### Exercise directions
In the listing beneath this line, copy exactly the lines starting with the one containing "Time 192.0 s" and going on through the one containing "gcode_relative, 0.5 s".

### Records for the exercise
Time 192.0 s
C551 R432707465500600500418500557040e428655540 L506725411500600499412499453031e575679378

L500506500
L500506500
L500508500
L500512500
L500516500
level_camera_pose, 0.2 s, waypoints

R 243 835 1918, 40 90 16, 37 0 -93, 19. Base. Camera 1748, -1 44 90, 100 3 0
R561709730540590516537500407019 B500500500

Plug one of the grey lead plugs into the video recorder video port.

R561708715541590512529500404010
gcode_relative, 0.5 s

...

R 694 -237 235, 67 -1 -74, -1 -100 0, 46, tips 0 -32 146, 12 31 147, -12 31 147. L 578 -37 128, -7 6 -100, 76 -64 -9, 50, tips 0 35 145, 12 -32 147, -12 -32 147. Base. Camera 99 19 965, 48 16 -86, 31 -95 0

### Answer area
Time 192.0 s
C551 R432707465500600500418500557040e428655540 L506725411500600499412499453031e575679378

L500506500
L500506500
L500508500
L500512500
L500516500
level_camera_pose, 0.2 s, waypoints

R 243 835 1918, 40 90 16, 37 0 -93, 19. Base. Camera 1748, -1 44 90, 100 3 0
R561709730540590516537500407019 B500500500

Plug one of the grey lead plugs into the video recorder video port.

R561708715541590512529500404010
gcode_relative, 0.5 s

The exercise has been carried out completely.